When one rests in savasana, we create an opportunity for letting go. Within the knots of our muscles, are emotional reactions from past experiences. As we surrender to stillness and our body begins to relax, these pockets of tension may rise to the surface of our awareness. It is important to make space for these thoughts and emotions, yet to remain unattached: to simply acknowledge and observe them. When the emotional reactions rise to the surface, the energy trapped within them is released. We may, as a consequence experience a sense of lightness and increased vitality.
Allowing 10 – 20 minutes of active relaxation is a wonderful way to begin your yoga practice. Choose simple techniques to focus the mind; watching the breath rise and fall, establishing sama vritti or equal breathing (where the length of the inhalation and exhalation are equal) or repetition of a silent mantra. Having found some level of stillness in body and mind, together with a release of energy trapped within the body as stress and tension, you can move into your asana practice with more ease, awareness and energy.
Namaste and blessings
For a moment imagine the human body as a musical instrument, especially one of the Indian instruments like the Sitar or Sarangi, which have playing strings that are struck or bowed, and also have 40-odd strings which are never played but are sympathetic strings. When the playing strings are struck, they set up vibratory frequencies that begin to sound the finely tuned but un-struck sympathetic strings. These strings pick up the frequency and vibratory rates of the struck notes and begin to sound and create incredible overtones without being physically touched. It is this design that gives these instruments their unique and meditative sound.

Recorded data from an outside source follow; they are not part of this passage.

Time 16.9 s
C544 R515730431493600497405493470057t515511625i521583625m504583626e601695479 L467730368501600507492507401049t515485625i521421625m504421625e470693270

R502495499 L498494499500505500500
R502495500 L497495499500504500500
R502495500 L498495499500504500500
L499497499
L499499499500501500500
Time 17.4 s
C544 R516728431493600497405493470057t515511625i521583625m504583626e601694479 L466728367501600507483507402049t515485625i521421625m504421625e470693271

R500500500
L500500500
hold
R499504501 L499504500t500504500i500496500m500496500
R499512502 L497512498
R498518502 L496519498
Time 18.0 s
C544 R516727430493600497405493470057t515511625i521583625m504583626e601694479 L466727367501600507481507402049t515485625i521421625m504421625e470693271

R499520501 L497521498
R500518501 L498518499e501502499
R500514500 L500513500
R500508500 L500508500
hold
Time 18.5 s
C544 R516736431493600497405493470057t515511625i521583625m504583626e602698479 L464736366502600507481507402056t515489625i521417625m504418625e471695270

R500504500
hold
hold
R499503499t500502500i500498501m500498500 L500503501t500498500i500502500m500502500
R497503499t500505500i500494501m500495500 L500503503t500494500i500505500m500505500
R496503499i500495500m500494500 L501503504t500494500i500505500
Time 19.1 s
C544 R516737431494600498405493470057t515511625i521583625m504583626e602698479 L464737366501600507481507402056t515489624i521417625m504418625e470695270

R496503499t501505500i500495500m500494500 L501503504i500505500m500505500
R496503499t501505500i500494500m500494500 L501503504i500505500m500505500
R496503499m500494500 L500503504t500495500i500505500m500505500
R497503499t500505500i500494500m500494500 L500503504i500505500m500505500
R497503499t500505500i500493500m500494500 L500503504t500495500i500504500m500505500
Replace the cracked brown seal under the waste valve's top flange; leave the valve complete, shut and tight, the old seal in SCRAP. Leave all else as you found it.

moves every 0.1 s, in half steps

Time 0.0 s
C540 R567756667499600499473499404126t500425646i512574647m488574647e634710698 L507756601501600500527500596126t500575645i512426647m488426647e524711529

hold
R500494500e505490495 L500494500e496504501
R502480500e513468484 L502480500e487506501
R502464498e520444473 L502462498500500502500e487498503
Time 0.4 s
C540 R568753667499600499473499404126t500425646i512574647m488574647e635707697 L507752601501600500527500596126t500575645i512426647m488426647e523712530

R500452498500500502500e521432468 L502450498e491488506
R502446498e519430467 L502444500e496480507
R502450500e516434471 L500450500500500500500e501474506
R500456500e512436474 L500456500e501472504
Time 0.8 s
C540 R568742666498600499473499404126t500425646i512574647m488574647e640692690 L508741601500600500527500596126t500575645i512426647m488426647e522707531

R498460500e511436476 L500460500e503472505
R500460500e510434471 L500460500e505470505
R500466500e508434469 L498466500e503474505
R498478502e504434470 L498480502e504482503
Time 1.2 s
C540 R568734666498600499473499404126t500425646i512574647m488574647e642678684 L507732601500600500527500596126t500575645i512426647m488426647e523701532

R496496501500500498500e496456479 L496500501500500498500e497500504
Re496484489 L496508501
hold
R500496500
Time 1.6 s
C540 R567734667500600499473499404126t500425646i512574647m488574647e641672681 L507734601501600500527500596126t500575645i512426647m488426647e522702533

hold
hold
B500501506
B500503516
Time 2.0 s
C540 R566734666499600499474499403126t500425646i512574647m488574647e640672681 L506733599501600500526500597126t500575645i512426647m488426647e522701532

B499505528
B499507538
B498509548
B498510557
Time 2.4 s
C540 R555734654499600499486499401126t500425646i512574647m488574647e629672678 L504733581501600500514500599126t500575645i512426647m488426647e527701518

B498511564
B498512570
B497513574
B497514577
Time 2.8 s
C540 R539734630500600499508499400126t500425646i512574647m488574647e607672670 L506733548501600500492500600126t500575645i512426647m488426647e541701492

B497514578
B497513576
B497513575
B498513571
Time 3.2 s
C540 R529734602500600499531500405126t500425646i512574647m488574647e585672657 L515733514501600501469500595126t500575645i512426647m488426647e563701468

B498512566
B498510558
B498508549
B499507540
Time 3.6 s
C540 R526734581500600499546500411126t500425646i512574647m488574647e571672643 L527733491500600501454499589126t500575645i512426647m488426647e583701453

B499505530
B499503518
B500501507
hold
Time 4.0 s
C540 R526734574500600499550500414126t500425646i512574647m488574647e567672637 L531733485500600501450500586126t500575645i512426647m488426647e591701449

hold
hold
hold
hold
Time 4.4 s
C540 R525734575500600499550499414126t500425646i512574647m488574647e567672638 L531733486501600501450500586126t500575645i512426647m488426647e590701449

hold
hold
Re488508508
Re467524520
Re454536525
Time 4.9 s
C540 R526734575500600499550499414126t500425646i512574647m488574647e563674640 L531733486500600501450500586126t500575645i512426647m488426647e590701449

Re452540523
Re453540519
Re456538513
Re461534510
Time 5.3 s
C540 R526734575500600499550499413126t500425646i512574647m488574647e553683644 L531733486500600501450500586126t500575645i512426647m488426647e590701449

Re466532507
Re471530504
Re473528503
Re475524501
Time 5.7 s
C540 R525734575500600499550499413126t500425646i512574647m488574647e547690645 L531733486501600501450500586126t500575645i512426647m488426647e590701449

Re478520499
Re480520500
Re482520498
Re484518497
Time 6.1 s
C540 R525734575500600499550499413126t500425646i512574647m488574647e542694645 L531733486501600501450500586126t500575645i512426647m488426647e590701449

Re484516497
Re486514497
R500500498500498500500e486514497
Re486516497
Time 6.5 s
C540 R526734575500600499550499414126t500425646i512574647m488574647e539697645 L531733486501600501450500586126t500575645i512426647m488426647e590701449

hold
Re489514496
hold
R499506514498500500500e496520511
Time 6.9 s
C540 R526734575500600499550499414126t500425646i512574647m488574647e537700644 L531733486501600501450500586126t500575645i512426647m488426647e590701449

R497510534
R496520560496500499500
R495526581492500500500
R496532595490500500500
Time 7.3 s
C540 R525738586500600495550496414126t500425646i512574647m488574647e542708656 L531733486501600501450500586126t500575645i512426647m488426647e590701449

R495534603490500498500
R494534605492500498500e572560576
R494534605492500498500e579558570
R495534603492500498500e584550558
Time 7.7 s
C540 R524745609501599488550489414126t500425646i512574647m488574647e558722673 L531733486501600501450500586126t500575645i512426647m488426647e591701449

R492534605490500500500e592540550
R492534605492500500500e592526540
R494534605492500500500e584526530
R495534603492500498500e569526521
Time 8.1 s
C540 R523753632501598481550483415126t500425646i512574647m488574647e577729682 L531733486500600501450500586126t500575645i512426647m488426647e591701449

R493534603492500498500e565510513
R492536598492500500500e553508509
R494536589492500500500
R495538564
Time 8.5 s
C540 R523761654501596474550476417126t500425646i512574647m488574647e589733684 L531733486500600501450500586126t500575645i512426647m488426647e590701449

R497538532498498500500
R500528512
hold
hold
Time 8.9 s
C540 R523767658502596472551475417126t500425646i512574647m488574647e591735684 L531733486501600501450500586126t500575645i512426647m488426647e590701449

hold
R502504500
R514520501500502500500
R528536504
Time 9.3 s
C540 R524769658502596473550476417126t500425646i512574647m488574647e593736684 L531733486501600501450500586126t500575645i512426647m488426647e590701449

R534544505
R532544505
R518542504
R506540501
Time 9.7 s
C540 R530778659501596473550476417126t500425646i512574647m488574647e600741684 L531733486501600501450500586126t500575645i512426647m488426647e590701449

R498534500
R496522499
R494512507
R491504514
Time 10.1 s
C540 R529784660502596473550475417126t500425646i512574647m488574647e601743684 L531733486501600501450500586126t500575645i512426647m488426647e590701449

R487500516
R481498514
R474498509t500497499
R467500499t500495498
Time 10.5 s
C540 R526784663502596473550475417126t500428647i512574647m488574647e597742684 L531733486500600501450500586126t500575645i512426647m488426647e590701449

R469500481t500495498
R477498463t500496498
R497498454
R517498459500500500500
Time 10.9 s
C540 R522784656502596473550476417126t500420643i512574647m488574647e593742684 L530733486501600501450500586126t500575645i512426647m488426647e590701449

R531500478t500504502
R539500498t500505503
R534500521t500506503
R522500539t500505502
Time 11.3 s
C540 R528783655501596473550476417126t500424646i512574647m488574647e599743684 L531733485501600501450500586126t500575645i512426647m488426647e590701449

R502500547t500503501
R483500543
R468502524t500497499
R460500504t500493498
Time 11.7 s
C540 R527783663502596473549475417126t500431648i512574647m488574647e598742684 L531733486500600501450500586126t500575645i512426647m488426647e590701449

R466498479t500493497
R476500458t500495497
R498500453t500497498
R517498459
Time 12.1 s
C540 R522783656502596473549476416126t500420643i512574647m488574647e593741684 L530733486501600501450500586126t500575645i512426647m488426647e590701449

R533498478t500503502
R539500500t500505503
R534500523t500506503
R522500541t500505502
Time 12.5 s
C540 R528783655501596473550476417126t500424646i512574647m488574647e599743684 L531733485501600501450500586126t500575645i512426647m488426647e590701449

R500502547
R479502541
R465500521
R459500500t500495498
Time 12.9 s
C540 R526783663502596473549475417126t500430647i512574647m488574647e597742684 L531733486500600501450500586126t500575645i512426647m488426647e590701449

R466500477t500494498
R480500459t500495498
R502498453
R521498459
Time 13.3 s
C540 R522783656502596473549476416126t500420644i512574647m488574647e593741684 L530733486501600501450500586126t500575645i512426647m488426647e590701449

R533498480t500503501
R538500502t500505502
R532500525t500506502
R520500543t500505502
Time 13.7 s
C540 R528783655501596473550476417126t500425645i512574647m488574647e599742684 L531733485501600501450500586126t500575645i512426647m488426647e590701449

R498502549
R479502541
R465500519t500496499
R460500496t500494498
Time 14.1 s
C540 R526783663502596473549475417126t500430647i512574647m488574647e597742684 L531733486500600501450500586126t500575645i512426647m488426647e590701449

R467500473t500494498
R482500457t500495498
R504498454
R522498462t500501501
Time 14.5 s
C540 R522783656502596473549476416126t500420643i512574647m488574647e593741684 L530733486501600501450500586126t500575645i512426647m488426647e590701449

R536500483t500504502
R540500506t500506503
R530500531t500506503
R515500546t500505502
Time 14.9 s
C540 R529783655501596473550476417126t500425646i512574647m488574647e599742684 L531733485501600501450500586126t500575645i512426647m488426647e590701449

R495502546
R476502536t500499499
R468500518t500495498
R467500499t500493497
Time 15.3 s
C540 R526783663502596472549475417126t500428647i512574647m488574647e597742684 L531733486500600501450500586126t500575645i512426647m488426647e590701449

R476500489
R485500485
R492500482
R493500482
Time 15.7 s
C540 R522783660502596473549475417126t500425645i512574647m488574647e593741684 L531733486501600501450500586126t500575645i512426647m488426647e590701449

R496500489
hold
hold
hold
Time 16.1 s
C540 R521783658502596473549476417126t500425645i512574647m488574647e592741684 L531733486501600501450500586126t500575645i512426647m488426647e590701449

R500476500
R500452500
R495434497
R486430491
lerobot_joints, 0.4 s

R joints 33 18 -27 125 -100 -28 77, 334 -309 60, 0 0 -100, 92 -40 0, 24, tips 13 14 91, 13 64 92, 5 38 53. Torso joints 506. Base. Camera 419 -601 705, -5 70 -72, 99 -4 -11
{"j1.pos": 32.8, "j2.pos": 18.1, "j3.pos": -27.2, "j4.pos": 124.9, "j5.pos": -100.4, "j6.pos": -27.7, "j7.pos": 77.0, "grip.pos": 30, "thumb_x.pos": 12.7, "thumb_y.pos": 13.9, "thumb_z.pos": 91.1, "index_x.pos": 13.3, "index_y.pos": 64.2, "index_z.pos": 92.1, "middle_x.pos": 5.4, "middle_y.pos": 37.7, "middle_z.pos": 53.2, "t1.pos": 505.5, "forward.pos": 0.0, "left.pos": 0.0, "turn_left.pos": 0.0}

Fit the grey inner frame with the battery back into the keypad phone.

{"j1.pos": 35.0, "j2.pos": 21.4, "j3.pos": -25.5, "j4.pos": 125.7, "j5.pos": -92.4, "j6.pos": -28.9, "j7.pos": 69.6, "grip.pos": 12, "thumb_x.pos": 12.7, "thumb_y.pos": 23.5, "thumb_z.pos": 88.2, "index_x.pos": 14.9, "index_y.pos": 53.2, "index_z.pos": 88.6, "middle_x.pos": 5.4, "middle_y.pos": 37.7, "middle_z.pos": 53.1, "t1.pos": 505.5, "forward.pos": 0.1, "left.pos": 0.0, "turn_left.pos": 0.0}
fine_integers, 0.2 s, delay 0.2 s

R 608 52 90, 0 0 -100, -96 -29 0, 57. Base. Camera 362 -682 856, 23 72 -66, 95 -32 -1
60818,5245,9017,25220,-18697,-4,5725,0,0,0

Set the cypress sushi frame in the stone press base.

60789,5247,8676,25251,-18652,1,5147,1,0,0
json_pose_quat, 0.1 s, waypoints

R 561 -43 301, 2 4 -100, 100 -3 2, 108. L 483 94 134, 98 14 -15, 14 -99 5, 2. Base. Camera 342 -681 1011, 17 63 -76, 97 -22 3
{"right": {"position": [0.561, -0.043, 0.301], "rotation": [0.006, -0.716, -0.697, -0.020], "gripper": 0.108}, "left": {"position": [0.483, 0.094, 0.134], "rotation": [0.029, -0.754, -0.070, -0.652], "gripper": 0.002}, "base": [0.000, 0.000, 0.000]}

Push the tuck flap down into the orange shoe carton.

The human organism has a similar design. In Yogic terms, we have the central pranic energy channel (shushmana) corresponding to the spinal column. To either side of it are the ida and pingala, the energies of the sun and moon. Think of these as the playing strings. These energy channels then connect with 72,000 nadis (energy channels) loosely corresponding to the nervous system, that extend throughout the body. Think of these as the sympathetic strings. Whatever we vibrate in shushmana begins to set up a sympathetic vibration in ida and pingala and throughout the nadis that transfer that vibration to all the cells of the body.
If we are conscious in our speech and what we are vibrating, we can choose mantra, harmonious communication, and musical sounds that elevate, heal, and balance us.
I have recently returned from a wonderful weekend away. It was organised through Yoga Australia, who welcomed members and non members alike. We shared beautiful food (vegan and gluten free), though I did miss the honey in my chai and a morning coffee. It was wonderful to meet with like minded people; to explore new ideas and share our experiences. The highlight for me was our kirtan with Sacred Earth. Through mantra in songs of devotion, accompanied by the harmonium and acoustic guitar, we explored the sounds of our hearts and minds. I found a deep sense of peace and belonging: a sense of community. Those feelings are still with me today, some five days later.
We also discussed the importance of looking after yourself as a teacher, one who gives to others. A recurring theme was this : “We need to fill ourselves up, so we can give from the overflow”. I was reminded of the importance of active relaxation – walking, gardening and other leisure activities that fill you up.
The experiences of the weekend have filled me to overflowing, a gift I am grateful for. I feel blessed to share my love of yoga with all.
In this week’s classes my focus for the practice was the three gunas. These are the qualities of nature that exist in all life. The rajas, is all movement and stimulating, tamas, is inertia and heaviness and sattva is buoyancy and harmony.
More to come……………
Asana practice is so much more than moving the body physically. Naturally, one’s flexibility and strength will improve, as will the general tone of your body. However a deeper experience is possible when you are immersed in the experience.
You begin by observing and directing the physical body and then move down through the layers or ‘koshas’.
What do I physically need to do to come into the pose safely?
What is required to bring the asana to life? How am I feeling? Is my breath still smooth and relaxed? What qualities is the asana bring to me in this moment?
Reflection and time spent within the asana to observe change and feelings that immerge. Be with the breath and feel the posture ‘come to life’.
Follow the asana with a period of stillness whether in tadasana, vajrasana or savasana to integrate and observe. The observation may include physical sensations or change, emotions, breath awareness (the rhythm and flow), state of mind or perhaps a general feeling or tone that encompasses the whole being – spirit.
Awareness of coming into, being with, releasing and observing the asana will deepen your yoga experience and bring you closer to sattva – inner harmony.